I performed WGS of a new transgenic mouse model generated by random integration of a 10.316Kb transgene with the goal of locating the insertion site/s and calculating copy-number.
The PromethION flowcell produced an output of 54.86Gb with 2.37 Million reads generated and I received this data in the form of 595 based called fastq files
My workflow thus far.
1) merged 595 fastq into a single merged.fastq.gz
2) generate denovo_assembly.fasta
with flye:
--nano-raw merged.fastq.gz --genome-size 2.6g --threads 129 --out-dir ./flye_output
3) align 10.316Kb insert.fasta
against denovo_assembly.fasta
:
minimap2 -c -P -L --cs=long --frag=yes --rmq=yes -t129 denovo_assembly.fasta insert.fasta > insert_to_denovo.paf
First record of insert_to_denovo.paf
:
Insert 10316 12 10316 + contig_1535 4057936 10162 20473 10289 10322 8 NM:i:33 ms:i:19639 AS:i:20448 nn:i:0 tp:A:P cm:i:1858 s1:i:10218 s2:i:10223 de:f:0.0017 rl:i:0 cg:Z:3911M2I15M4I261M1I248M1I980M1D27M1D1934M1I210M1I755M10D1M2D15M1D4M2D497M1D1185M1I250M cs:Z:=AGCTNNNNN......
From the output of insert_to_denovo.paf
I can see that my 10.316Kb insert.fasta
aligns with 10.322Kb of contig_1535
from my denovo_assembly.fasta
. Followed by a second alingment of length 10.333Kb a third alignment with length 10.206Kb and a 4th truncated alignment of length 5.137Kb.

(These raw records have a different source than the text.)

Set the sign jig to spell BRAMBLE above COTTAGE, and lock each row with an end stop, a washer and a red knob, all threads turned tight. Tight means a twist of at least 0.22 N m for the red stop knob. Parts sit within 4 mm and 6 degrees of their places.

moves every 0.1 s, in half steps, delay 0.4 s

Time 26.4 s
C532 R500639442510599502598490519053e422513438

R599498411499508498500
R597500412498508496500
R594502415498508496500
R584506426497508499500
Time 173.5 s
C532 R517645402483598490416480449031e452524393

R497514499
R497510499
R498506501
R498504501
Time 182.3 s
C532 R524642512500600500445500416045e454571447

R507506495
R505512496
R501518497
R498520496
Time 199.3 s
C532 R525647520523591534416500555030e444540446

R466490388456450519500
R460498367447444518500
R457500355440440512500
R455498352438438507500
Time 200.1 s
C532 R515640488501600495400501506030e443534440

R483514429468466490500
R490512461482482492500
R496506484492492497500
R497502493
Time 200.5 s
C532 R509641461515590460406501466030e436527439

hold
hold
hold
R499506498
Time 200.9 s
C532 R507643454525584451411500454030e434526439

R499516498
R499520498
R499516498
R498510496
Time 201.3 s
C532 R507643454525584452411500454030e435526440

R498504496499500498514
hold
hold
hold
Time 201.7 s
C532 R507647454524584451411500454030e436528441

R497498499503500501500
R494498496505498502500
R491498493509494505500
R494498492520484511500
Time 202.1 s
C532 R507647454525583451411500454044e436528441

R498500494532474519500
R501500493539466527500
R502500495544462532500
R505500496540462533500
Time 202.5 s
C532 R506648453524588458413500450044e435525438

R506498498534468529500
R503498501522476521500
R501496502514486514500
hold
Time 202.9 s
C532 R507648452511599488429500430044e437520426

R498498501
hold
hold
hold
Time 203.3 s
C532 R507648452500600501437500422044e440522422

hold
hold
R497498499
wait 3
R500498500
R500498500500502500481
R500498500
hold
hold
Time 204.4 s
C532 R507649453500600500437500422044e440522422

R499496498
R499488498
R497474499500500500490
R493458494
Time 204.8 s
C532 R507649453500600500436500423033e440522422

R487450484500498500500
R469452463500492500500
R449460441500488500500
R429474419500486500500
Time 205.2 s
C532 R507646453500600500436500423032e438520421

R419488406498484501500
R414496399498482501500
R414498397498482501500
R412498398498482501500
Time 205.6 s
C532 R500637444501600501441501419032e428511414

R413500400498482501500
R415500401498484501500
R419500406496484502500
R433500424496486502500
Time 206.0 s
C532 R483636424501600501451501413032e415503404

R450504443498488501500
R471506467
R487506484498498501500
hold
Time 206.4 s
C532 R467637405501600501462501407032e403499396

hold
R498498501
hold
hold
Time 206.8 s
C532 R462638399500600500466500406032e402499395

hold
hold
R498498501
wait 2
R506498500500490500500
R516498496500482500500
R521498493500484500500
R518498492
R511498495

I then extracted the fasta sequence for contig_1535
from denovo_assembly.fasta
with awk to make contig_1535.fasta
.
I uploaded contig_1535.fasta
to benchling and auto-annotated based on features generated from insert.fasta
.
The results of annotation indicated 3 nearly complete insertions and 1 partial insertion of insert.fasta
.
A screenshot of the annotation results (below) shows an insertion pattern of a head-to-head insert (Pink-Green), followed by 3 tail-to-head inserts (Green-Purple-Orange) with the partial insertion sequence appearing last in Orange.
NCBI blast of the Grey portion flanking the Orange partial insert indicates that this sequence corresponds to Chr3 of mm39. However there are no bases to the left of the Pink insert. As a result I cannot identify the leftmost insert site.
Is there a method that I can use to identify sequences that overlap with the leftmost portion of contig_1535 that might have been discarded during assembly?
Alternatively, is there a another workflow that might keep the leftmost bases, allowing me to find the insertion site?